According to statistics from the Centers for Disease Control, Kentucky has the nation’s highest cancer death rate at nearly 182 per 100,000 people. Kentuckians, Flora says, have been hit inordinately hard by high rates of lung and colorectal cancer.

St. Elizabeth hopes that, by allocating new resources to prevention, genetic screening, precision medicine, and individually tailored treatment plans, it will be able to put a dent in those staggering statistics. The new six-story building, which clocks in at 250,000 square feet, has been under construction since summer of 2018 and officially opened at St. Elizabeth’s Edgewood campus. “We’ve really been mindful of the patient experience from the ground-up,” Flora says.

That’s clear from the moment patients walk through the door. The first floor of the center is dedicated to what Flora calls “softer touches,” with spaces for holistic activities like yoga, meditation, art therapy, and kitchen demonstrations.
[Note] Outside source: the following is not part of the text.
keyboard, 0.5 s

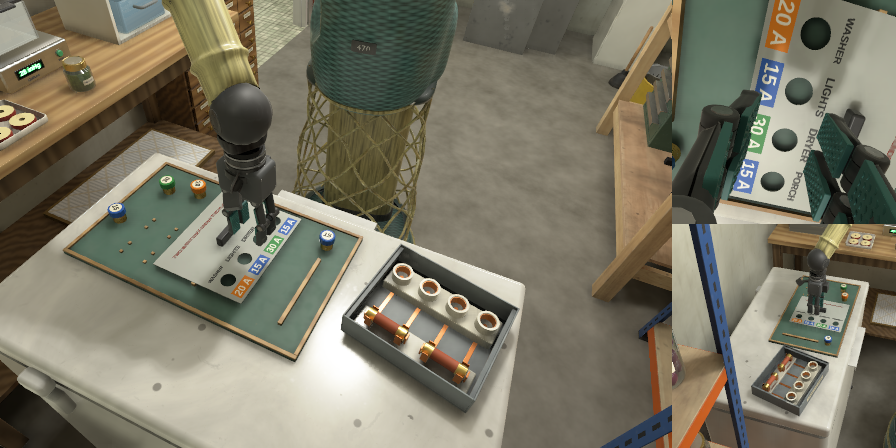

Outside, a healing garden offers a place of respite for patients and clinicians alike. And to save patients an extra stop on the way home, the center features an in-house retail pharmacy for patients and caretakers to pick up medication and equipment.

Thanks to its affiliation with the Mayo Clinic, St. Elizabeth offers free telehealth consultations to patients looking for a second opinion, as well as special access to clinical trials that build on the hospital’s partnership with the University of Kentucky’s Markey Cancer Center.

The new center implements cutting-edge technology throughout with devices like a real-time locating system that tracks and manages the flow of patients, staff, and equipment through the building. St. Elizabeth hopes to use the system to enhance contact tracing efforts and keep patients and their families safe during the COVID-19 pandemic.

Disease prevention is at the forefront of the new cancer center, all the way down to the tiniest design details: Touch-free entry and exits, terrazzo flooring, virus-killing ultralight systems, and localized cough stations stocked with face masks, hand sanitizer, and tissues.

“This really is that intersection of love and science, where it’s cutting-edge clinical trials and a center for precision medicine and genomic health,” Flora says. “But it’s also a place where you can get acupuncture or massage or a one-on-one counseling session with a cancer counselor.”